Last year there was a major shake up in the Investment Loan market brought about by recommendations by APRA (Australian Prudential Regulation Authority) to the banks that they should be holding more capital reserves.
All of a sudden if you had 5% or 10% to put down and start building your investment portfolio you were told to wait a little longer until you had a 20% deposit saved.
APRA made these recommendations for good reason I’m sure and I’m on board if it’s going to strengthen our industry and the country’s economy overall. It was just a major ‘buzz killer’ for anyone excited about investing in property and who were already pre-approved with one of the major banks.
If these people had a good Mortgage Broker looking after them then they would have continued on with their plans but with a different lender.
I have one example of a client of mine who was just about to buy investment property number 2. He was with a particular lender and they announced that investment loans now needed a LVR of 70%. This left him high and dry as far as his investing plans go because now he couldn’t access enough equity to purchase the next property without paying mortgage insurance. That percentage difference between a 70% and 80% LVR really put the kibosh on his plans.
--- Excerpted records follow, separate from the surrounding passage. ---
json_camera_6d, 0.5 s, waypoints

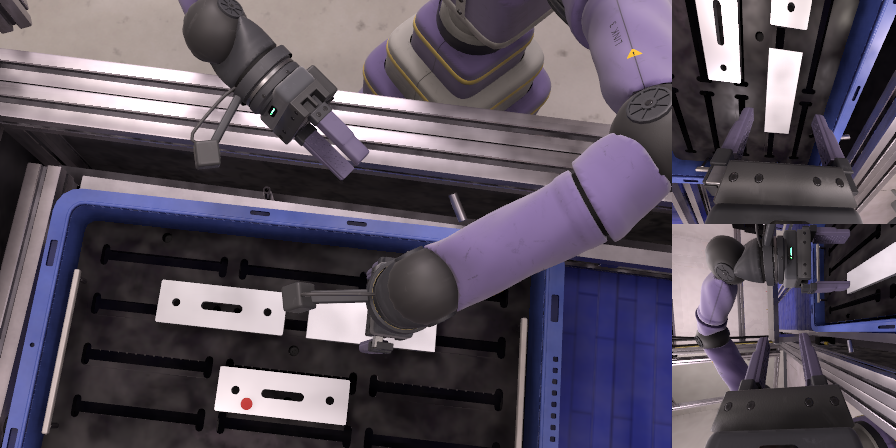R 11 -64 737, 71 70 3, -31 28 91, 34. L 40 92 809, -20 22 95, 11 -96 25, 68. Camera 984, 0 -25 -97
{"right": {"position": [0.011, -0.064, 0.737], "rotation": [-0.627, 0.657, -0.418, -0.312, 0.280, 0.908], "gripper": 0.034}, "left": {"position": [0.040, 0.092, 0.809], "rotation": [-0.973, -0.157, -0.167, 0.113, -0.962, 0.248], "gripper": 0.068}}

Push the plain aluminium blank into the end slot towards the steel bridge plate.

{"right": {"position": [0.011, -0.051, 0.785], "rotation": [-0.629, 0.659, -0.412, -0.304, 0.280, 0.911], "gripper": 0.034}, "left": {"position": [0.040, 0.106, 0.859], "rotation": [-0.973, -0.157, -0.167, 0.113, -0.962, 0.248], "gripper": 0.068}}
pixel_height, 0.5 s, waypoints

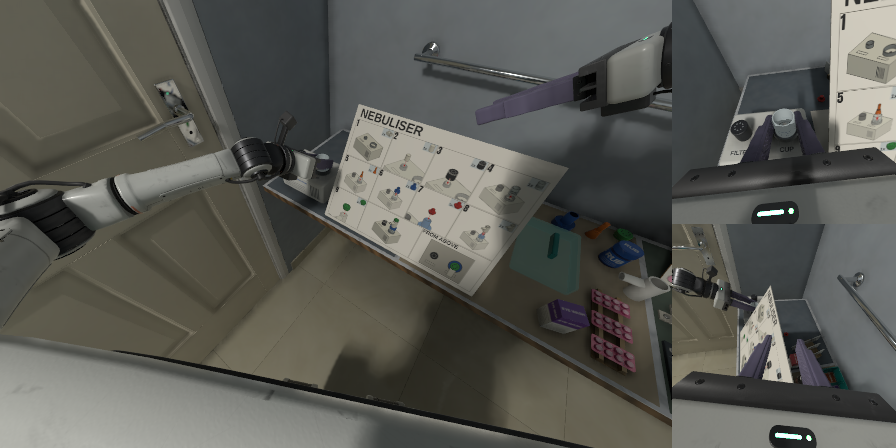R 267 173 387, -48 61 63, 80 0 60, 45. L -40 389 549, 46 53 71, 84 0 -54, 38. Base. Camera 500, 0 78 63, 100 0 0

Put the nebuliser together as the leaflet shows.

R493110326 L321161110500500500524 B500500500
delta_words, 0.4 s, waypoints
Luckily I was able to provide him with alternative options and refinanced him away from that particular lender. He then had the cash available to purchase that next property and was able to proceed with his original plans.
INVESTMENT LOANS – CHANGE IS A CONSTANT
Change is definitely a constant in the investment loans market and it’s keeping this Mortgage Broker on his toes. Rates for Investment Loans are now higher than those for owner occupier loans.
Choosing the Interest Only option is no longer just a box to tick. You have to pay a higher rate now and servicing is assessed at a loan term shorter than the 30 years you probably nominated. If you choose a 3 year Interest Only period than servicing is based on a 27 year loan term. This means your repayments are assessed at this higher mark, meaning you have to have higher income to pass servicing.
APRA have also set targets for lenders regarding Interest Only loans as well so I’m finding that a particular lender this week will be fine with offering Interest Only loans but next week they won’t be but some other lender will be. This is a result of each lender trying to manage their Interest Only ratio of loans on their books.
CHOOSING A HOME LOAN FOR YOUR INVESTMENT PROPERTY
There will be different lenders offering different deals for investors and policy will vary so it will pay to consult your Mortgage Broker if you are looking at purchasing an investment property. My advice would be to pick the lender that offers the best value and suits your specific needs then get pre-approved quickly. If you hold off for too long the market will change and you’ll have to reassess your options.
The state of play right now with home loans for investment property is that the majority of lenders still require a 20% deposit from you but there are still some who’ll accept a 10% deposit, and for the time being and at least one is allowing a 5% deposit inclusive of mortgage insurance. (LMI)
If you’re setting up a loan account for an investment property you want to set things up right at the start and then leave it alone. Having a good Mortgage Broker assist you with this is key. Remember the Long Term View is what you should be taking when you’re purchasing an investment property.